HUT ke-81 RI di Muscat: 175 Diaspora Kenakan Batik, KBRI Siap Gelar Pesta Rakyat
Baca dalam 60 detik
- Sebanyak 175 WNI di Oman mengikuti upacara bendera HUT ke-81 RI di KBRI Muscat, mengenakan batik dan kebaya sebagai simbol keragaman budaya.
- Dubes Andi Rahadian menegaskan bahwa peringatan ini menjadi ajang memperkuat citra ramah diaspora Indonesia di mata masyarakat Oman dan asing.
- KBRI Muscat merencanakan 'Pesta Rakyat' pada Oktober 2026 untuk mempererat silaturahmi antara diaspora dan warga setempat, menandai komitmen diplomasi budaya jangka panjang.

Sebanyak 175 warga negara Indonesia (WNI) yang menetap di Oman mengikuti upacara bendera memperingati HUT ke-81 Kemerdekaan RI di KBRI Muscat, Senin pagi waktu setempat. Mengenakan batik dan kebaya bernuansa merah putih, mereka hadir bukan sekadar merayakan hari bersejarah, tetapi juga menegaskan bahwa keramahan Indonesia tetap hidup ribuan kilometer dari tanah air.
Duta Besar RI untuk Oman merangkap Yaman, Andi Rahadian, yang bertindak sebagai pembina upacara, menyebut kegiatan ini sebagai momentum strategis untuk memperkenalkan wajah Indonesia yang beragam dan ramah kepada warga Oman serta komunitas asing lainnya. Menurut keterangan resmi KBRI yang diterima di Jakarta, upacara yang dimulai pukul 06.30 waktu setempat itu juga menjadi sarana mempererat kebersamaan di antara diaspora yang terdiri dari pekerja migran, pelajar, dan masyarakat umum.
Di tengah hiruk-pikuk peringatan kemerdekaan di dalam negeri, perayaan di Muscat menyimpan makna tersendiri. Bagi para pekerja migran Indonesia di kawasan Teluk, momen seperti ini adalah pengingat bahwa kontribusi mereka untuk bangsa tidak pernah terputus oleh jarak. Alfanov, seorang WNI yang telah bekerja di Oman selama tiga tahun, mengaku bersyukur bisa hadir dan berharap upacara ini menyadarkan rekan-rekannya untuk tetap mengabdi pada Indonesia meski berada di perantauan.
Andi juga mengumumkan rencana KBRI Muscat untuk menggelar "Pesta Rakyat" pada Oktober 2026. Acara ini dirancang sebagai ajang silaturahim yang lebih luas, tidak hanya melibatkan diaspora Indonesia tetapi juga masyarakat Oman. Langkah ini dinilai sebagai upaya diplomasi budaya yang konkret, memperkuat hubungan bilateral yang selama ini didominasi oleh kerja sama ekonomi dan ketenagakerjaan.

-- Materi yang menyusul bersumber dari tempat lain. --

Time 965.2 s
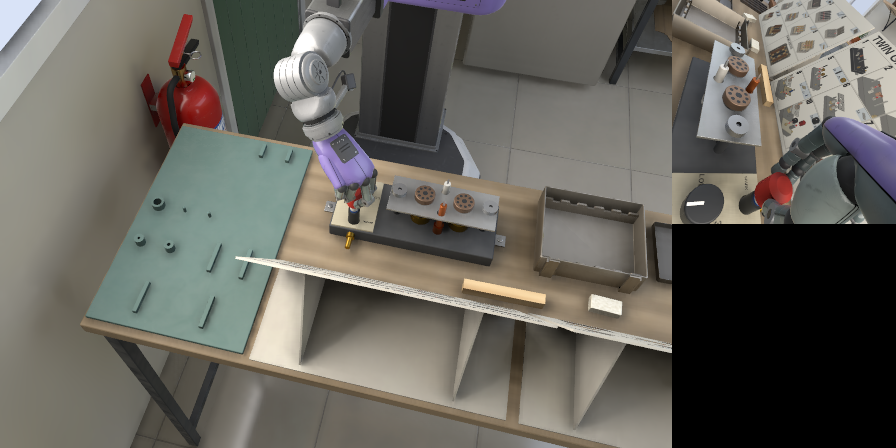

Bagi Indonesia, diaspora di Timur Tengah bukan sekadar pengirim remitansi. Mereka adalah duta informal yang membentuk persepsi publik tentang bangsa ini. Kehadiran mereka dalam upacara kenegaraan, lengkap dengan busana tradisional, menjadi simbol bahwa identitas budaya Indonesia tidak luntur oleh modernitas atau jarak geografis. Hal ini sejalan dengan tren peningkatan peran diaspora dalam diplomasi publik yang digalakkan pemerintah dalam beberapa tahun terakhir.

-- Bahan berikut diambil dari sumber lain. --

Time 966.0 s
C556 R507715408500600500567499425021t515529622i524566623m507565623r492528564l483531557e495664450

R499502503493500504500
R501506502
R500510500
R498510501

Setelah upacara, acara dilanjutkan dengan syukuran bersama. Andi melakukan tradisi potong tumpeng, sebuah ritual yang kerap menjadi penanda kebersamaan dalam perayaan Indonesia. Momen ini tidak hanya mempererat ikatan emosional antar-WNI, tetapi juga memberikan kesempatan bagi warga Oman untuk merasakan langsung kehangatan budaya Indonesia.
Ke depan, pertanyaan yang mengemuka adalah bagaimana perayaan serupa dapat dimanfaatkan lebih jauh untuk mendukung kepentingan nasional, misalnya dalam promosi pariwisata atau produk budaya. Dengan rencana "Pesta Rakyat" yang lebih besar tahun depan, KBRI Muscat tampaknya ingin memastikan bahwa semangat kemerdekaan tidak berhenti pada upacara seremonial, melainkan menjadi jembatan yang menghubungkan dua bangsa.